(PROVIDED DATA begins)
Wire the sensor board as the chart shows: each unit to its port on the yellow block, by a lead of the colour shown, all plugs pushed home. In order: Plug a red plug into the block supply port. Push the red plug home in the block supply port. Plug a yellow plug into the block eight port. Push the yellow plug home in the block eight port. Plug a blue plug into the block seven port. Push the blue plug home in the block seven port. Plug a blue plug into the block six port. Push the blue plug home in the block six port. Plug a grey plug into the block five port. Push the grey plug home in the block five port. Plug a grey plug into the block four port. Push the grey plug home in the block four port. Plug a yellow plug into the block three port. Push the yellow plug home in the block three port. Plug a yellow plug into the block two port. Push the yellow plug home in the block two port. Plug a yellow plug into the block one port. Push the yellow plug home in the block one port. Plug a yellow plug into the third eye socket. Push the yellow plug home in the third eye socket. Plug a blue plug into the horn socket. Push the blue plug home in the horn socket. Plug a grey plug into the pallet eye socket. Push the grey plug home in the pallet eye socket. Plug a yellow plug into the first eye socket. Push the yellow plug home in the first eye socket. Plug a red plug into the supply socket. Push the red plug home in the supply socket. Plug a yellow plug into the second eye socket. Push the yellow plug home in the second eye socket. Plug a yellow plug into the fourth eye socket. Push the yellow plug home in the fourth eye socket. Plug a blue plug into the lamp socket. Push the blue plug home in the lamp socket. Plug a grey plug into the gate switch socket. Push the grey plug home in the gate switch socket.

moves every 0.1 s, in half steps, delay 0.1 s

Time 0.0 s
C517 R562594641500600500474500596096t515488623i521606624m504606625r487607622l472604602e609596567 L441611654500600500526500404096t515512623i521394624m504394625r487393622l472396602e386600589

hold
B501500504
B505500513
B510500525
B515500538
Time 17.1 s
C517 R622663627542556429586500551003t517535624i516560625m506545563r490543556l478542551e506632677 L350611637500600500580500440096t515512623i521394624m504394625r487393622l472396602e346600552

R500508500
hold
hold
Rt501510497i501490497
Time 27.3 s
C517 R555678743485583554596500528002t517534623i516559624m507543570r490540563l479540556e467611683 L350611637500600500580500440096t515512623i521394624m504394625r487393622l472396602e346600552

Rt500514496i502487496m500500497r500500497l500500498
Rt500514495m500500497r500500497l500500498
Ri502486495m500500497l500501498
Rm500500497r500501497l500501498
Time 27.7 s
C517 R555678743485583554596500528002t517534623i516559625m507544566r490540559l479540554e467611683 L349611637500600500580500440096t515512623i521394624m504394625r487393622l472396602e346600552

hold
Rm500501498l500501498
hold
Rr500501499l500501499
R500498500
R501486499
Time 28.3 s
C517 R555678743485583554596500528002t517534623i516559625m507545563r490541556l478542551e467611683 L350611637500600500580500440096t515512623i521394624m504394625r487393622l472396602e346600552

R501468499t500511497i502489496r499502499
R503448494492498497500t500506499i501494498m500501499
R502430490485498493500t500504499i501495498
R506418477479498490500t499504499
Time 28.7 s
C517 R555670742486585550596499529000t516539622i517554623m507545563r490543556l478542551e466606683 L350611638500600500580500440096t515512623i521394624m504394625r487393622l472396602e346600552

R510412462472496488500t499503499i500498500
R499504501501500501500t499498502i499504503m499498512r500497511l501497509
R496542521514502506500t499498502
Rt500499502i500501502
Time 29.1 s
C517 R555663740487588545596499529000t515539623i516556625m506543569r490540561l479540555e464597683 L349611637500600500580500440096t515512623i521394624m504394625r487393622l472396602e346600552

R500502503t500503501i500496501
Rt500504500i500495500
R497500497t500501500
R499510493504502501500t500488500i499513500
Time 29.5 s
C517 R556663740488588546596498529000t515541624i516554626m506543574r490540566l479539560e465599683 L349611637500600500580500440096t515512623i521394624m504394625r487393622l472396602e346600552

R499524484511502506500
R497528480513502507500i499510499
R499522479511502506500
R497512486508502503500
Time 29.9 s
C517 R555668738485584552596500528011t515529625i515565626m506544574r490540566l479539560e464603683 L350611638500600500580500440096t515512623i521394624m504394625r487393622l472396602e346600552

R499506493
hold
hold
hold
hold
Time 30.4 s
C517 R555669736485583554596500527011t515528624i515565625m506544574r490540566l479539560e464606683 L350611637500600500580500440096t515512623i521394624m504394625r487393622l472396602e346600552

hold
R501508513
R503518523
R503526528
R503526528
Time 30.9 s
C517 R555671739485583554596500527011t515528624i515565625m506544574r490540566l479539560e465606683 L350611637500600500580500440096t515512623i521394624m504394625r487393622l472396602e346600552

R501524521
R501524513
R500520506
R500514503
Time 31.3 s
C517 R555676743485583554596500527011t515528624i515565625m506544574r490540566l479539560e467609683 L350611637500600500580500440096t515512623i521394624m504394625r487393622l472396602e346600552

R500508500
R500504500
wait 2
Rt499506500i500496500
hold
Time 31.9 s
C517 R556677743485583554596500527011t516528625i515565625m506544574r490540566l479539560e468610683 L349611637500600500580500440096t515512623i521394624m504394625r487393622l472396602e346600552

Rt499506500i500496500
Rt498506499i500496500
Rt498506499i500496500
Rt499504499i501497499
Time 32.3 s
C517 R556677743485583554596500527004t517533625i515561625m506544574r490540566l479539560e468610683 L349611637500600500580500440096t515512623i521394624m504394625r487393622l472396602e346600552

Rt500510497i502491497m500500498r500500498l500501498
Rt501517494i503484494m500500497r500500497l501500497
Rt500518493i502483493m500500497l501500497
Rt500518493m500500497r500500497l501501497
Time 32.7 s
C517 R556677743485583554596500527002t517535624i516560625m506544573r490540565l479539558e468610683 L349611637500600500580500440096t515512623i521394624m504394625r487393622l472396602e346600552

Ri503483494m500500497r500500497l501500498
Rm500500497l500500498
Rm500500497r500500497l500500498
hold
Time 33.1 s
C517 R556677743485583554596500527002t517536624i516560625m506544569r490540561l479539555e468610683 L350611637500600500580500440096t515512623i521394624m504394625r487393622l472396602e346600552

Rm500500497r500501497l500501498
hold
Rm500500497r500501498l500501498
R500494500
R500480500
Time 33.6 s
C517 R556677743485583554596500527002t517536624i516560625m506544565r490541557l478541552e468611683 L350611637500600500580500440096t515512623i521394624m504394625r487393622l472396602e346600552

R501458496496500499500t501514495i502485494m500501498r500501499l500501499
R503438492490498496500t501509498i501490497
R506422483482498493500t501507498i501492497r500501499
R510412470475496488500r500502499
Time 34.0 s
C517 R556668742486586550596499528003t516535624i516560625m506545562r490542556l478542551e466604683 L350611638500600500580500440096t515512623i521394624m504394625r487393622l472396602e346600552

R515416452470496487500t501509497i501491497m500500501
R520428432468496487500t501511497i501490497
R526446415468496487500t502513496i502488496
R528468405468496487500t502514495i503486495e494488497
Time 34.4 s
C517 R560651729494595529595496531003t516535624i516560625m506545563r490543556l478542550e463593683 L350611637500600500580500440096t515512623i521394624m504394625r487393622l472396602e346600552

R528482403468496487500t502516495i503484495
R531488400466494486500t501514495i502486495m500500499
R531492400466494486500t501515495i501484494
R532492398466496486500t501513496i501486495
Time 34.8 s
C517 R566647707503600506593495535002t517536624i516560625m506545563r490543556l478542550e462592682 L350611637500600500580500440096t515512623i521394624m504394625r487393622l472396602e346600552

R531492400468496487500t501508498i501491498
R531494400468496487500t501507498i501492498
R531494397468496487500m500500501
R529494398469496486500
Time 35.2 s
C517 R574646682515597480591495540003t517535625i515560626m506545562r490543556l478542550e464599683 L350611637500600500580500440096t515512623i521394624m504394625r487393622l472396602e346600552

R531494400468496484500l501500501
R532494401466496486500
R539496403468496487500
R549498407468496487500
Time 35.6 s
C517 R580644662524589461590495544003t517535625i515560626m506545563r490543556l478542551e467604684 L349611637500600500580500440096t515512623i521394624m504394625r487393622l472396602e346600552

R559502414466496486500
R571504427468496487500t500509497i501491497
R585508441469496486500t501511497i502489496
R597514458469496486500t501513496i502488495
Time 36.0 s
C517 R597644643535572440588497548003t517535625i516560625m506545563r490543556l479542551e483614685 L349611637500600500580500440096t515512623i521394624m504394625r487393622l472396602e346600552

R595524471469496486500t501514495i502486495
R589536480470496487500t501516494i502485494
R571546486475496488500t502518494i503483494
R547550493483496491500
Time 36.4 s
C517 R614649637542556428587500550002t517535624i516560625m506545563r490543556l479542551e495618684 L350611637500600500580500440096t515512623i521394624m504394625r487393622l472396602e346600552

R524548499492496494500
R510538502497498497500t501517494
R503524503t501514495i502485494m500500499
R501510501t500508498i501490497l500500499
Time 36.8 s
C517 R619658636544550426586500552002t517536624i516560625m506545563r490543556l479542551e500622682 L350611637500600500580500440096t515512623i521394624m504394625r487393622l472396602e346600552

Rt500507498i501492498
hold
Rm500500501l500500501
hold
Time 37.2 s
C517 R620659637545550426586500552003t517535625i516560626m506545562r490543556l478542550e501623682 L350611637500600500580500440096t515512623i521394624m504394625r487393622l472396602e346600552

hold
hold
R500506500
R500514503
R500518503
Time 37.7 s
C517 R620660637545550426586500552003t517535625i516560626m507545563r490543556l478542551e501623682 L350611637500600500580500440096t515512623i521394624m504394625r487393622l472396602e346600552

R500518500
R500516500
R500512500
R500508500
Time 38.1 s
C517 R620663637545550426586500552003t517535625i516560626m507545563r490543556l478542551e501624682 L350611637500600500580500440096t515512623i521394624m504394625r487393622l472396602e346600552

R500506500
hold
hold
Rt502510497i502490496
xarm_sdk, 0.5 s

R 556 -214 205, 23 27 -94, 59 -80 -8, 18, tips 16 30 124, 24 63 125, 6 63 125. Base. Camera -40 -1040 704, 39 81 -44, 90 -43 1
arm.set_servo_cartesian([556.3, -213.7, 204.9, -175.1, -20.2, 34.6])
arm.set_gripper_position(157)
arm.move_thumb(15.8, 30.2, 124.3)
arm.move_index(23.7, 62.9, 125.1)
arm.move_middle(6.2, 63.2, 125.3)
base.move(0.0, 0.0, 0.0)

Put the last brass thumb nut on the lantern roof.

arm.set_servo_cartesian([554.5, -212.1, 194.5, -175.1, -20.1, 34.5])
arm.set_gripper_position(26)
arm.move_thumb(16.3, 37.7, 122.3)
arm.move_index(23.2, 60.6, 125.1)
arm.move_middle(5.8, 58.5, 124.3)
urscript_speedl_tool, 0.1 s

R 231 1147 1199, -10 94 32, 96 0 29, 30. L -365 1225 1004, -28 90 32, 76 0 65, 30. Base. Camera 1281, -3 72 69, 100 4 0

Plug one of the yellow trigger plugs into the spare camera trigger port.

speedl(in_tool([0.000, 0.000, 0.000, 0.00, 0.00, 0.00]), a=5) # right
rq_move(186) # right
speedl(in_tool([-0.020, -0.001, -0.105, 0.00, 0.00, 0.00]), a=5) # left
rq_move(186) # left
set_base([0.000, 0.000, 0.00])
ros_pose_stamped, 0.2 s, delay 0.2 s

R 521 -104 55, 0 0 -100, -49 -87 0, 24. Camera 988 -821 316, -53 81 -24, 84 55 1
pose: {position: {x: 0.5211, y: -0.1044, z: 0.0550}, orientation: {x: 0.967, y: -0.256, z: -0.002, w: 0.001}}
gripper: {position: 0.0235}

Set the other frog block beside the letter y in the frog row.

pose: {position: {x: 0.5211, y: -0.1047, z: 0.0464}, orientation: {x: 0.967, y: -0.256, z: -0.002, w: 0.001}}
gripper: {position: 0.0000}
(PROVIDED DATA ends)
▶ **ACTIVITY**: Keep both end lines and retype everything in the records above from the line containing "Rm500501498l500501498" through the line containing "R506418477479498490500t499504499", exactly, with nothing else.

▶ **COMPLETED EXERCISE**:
Rm500501498l500501498
hold
Rr500501499l500501499
R500498500
R501486499
Time 28.3 s
C517 R555678743485583554596500528002t517534623i516559625m507545563r490541556l478542551e467611683 L350611637500600500580500440096t515512623i521394624m504394625r487393622l472396602e346600552

R501468499t500511497i502489496r499502499
R503448494492498497500t500506499i501494498m500501499
R502430490485498493500t500504499i501495498
R506418477479498490500t499504499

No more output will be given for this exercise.